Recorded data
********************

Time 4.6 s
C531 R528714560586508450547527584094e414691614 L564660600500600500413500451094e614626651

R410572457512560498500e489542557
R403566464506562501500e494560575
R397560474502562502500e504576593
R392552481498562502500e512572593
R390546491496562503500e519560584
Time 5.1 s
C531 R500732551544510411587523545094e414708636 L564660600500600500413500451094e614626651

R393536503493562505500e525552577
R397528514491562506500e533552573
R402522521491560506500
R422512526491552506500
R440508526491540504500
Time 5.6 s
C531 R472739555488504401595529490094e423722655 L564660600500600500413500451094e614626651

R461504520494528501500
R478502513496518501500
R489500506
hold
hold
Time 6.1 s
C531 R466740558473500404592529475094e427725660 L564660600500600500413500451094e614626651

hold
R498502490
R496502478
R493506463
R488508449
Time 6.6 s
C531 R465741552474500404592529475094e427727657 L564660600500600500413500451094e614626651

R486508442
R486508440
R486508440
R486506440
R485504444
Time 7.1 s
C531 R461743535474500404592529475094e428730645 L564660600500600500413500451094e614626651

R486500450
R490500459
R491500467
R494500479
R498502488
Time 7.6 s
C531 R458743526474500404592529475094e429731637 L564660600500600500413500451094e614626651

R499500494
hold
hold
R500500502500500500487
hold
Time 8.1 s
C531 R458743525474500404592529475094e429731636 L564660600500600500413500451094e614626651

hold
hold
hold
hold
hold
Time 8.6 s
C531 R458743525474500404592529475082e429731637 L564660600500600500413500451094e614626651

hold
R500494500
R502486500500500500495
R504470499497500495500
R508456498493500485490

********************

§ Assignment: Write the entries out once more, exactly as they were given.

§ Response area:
Time 4.6 s
C531 R528714560586508450547527584094e414691614 L564660600500600500413500451094e614626651

R410572457512560498500e489542557
R403566464506562501500e494560575
R397560474502562502500e504576593
R392552481498562502500e512572593
R390546491496562503500e519560584
Time 5.1 s
C531 R500732551544510411587523545094e414708636 L564660600500600500413500451094e614626651

R393536503493562505500e525552577
R397528514491562506500e533552573
R402522521491560506500
R422512526491552506500
R440508526491540504500
Time 5.6 s
C531 R472739555488504401595529490094e423722655 L564660600500600500413500451094e614626651

R461504520494528501500
R478502513496518501500
R489500506
hold
hold
Time 6.1 s
C531 R466740558473500404592529475094e427725660 L564660600500600500413500451094e614626651

hold
R498502490
R496502478
R493506463
R488508449
Time 6.6 s
C531 R465741552474500404592529475094e427727657 L564660600500600500413500451094e614626651

R486508442
R486508440
R486508440
R486506440
R485504444
Time 7.1 s
C531 R461743535474500404592529475094e428730645 L564660600500600500413500451094e614626651

R486500450
R490500459
R491500467
R494500479
R498502488
Time 7.6 s
C531 R458743526474500404592529475094e429731637 L564660600500600500413500451094e614626651

R499500494
hold
hold
R500500502500500500487
hold
Time 8.1 s
C531 R458743525474500404592529475094e429731636 L564660600500600500413500451094e614626651

hold
hold
hold
hold
hold
Time 8.6 s
C531 R458743525474500404592529475082e429731637 L564660600500600500413500451094e614626651

hold
R500494500
R502486500500500500495
R504470499497500495500
R508456498493500485490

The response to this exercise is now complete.